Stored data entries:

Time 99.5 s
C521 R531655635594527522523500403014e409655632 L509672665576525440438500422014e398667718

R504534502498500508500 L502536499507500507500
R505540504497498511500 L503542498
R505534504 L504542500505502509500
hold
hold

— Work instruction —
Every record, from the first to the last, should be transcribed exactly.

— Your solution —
Time 99.5 s
C521 R531655635594527522523500403014e409655632 L509672665576525440438500422014e398667718

R504534502498500508500 L502536499507500507500
R505540504497498511500 L503542498
R505534504 L504542500505502509500
hold
hold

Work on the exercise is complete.